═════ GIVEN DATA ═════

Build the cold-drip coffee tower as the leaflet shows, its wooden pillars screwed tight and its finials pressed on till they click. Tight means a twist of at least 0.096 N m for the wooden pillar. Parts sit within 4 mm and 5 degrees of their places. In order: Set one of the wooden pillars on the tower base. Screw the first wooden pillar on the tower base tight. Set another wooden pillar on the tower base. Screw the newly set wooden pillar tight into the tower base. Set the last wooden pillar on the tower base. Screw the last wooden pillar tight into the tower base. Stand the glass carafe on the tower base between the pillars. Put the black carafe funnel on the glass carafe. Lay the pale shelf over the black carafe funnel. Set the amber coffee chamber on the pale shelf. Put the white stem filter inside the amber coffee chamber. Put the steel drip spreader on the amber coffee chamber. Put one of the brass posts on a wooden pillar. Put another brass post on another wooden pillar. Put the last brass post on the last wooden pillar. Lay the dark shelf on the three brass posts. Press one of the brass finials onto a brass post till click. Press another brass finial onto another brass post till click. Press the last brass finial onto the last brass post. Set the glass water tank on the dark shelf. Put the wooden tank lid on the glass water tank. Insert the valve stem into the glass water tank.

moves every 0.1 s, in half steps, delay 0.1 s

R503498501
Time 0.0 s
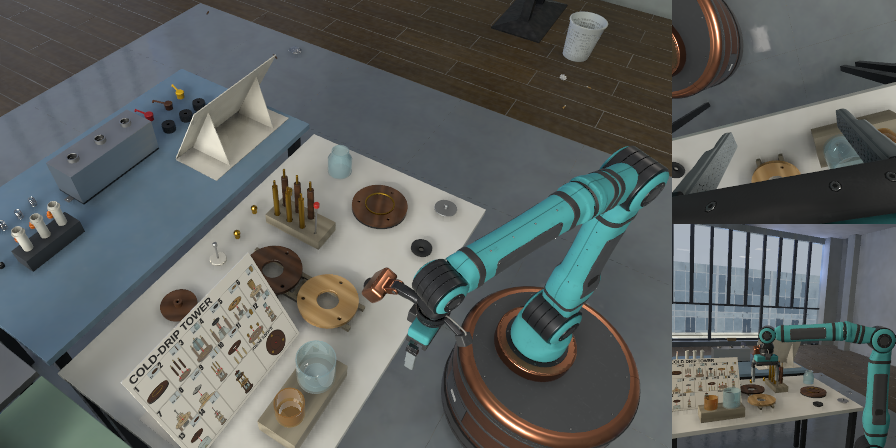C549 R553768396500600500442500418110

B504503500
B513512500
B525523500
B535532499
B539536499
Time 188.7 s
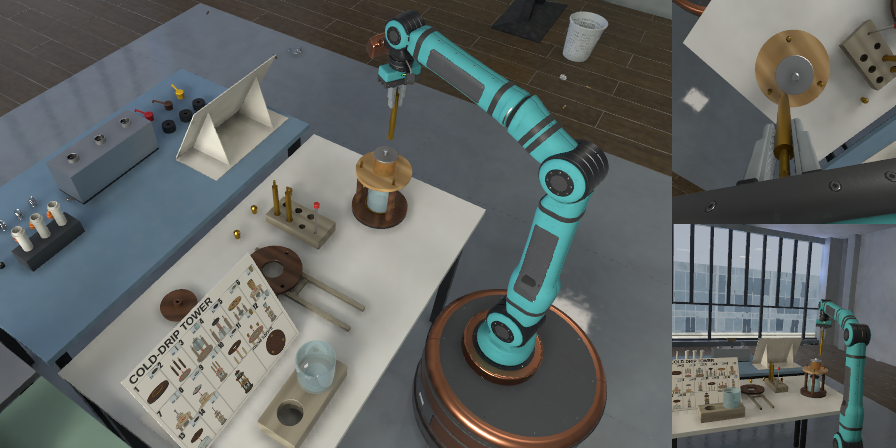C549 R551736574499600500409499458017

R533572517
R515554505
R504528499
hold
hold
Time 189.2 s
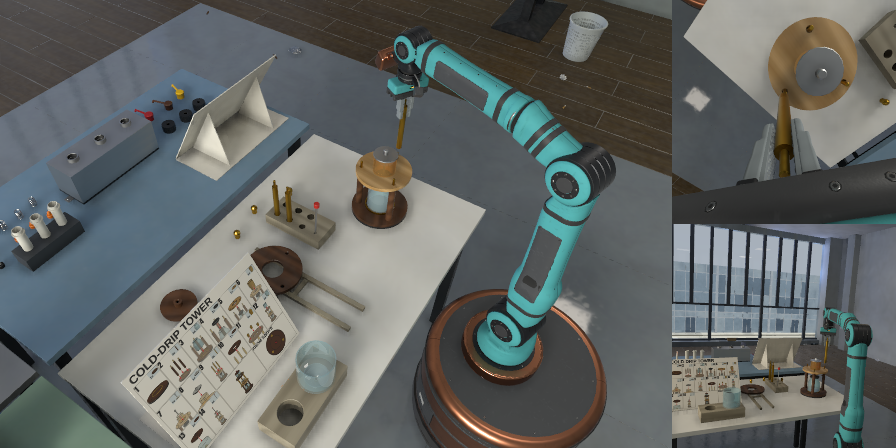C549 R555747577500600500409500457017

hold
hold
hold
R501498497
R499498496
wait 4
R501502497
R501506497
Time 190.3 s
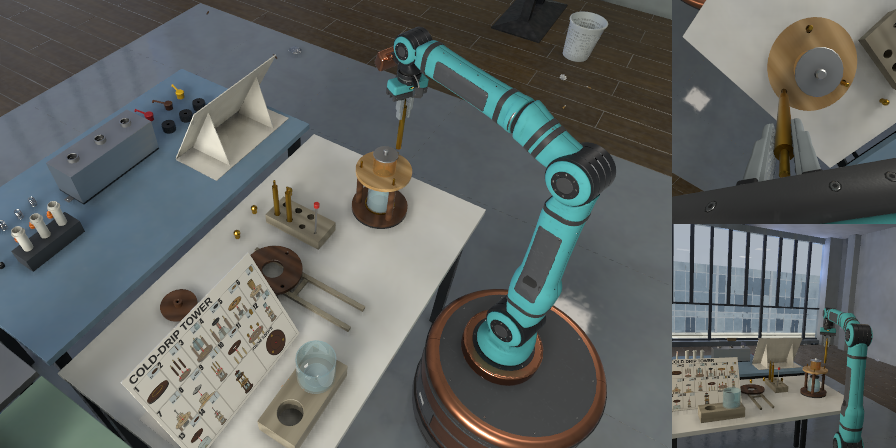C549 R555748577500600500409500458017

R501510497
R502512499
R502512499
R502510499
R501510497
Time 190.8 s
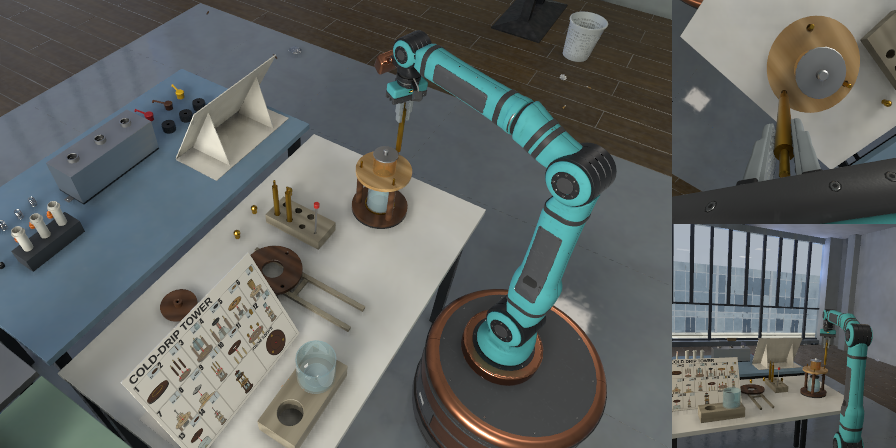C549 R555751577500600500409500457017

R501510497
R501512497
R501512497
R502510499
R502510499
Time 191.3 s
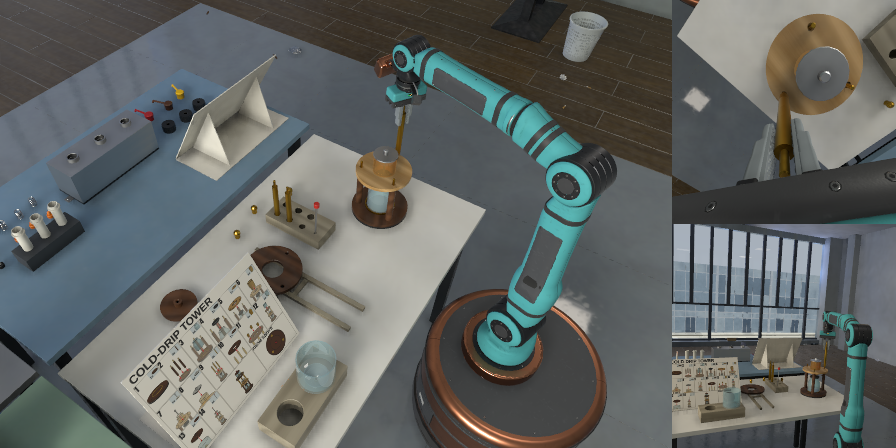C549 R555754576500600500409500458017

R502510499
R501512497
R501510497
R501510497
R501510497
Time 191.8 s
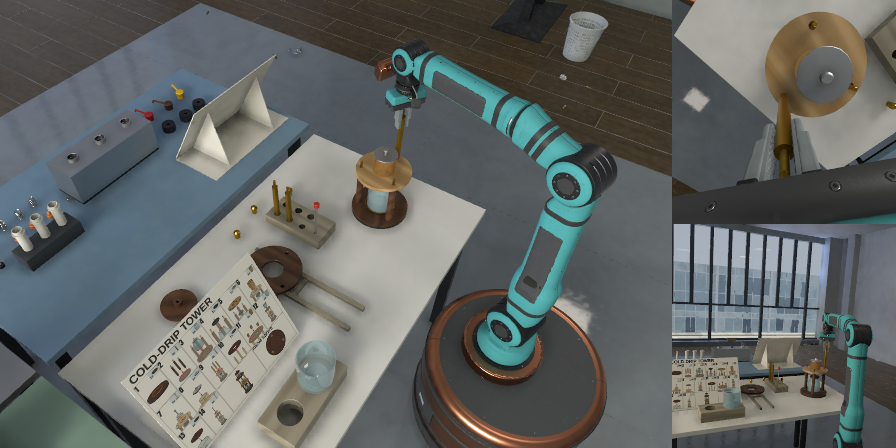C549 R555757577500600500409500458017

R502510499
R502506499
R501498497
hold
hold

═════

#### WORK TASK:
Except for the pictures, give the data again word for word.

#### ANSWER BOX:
Build the cold-drip coffee tower as the leaflet shows, its wooden pillars screwed tight and its finials pressed on till they click. Tight means a twist of at least 0.096 N m for the wooden pillar. Parts sit within 4 mm and 5 degrees of their places. In order: Set one of the wooden pillars on the tower base. Screw the first wooden pillar on the tower base tight. Set another wooden pillar on the tower base. Screw the newly set wooden pillar tight into the tower base. Set the last wooden pillar on the tower base. Screw the last wooden pillar tight into the tower base. Stand the glass carafe on the tower base between the pillars. Put the black carafe funnel on the glass carafe. Lay the pale shelf over the black carafe funnel. Set the amber coffee chamber on the pale shelf. Put the white stem filter inside the amber coffee chamber. Put the steel drip spreader on the amber coffee chamber. Put one of the brass posts on a wooden pillar. Put another brass post on another wooden pillar. Put the last brass post on the last wooden pillar. Lay the dark shelf on the three brass posts. Press one of the brass finials onto a brass post till click. Press another brass finial onto another brass post till click. Press the last brass finial onto the last brass post. Set the glass water tank on the dark shelf. Put the wooden tank lid on the glass water tank. Insert the valve stem into the glass water tank.

moves every 0.1 s, in half steps, delay 0.1 s

R503498501
Time 0.0 s
C549 R553768396500600500442500418110

B504503500
B513512500
B525523500
B535532499
B539536499
Time 188.7 s
C549 R551736574499600500409499458017

R533572517
R515554505
R504528499
hold
hold
Time 189.2 s
C549 R555747577500600500409500457017

hold
hold
hold
R501498497
R499498496
wait 4
R501502497
R501506497
Time 190.3 s
C549 R555748577500600500409500458017

R501510497
R502512499
R502512499
R502510499
R501510497
Time 190.8 s
C549 R555751577500600500409500457017

R501510497
R501512497
R501512497
R502510499
R502510499
Time 191.3 s
C549 R555754576500600500409500458017

R502510499
R501512497
R501510497
R501510497
R501510497
Time 191.8 s
C549 R555757577500600500409500458017

R502510499
R502506499
R501498497
hold
hold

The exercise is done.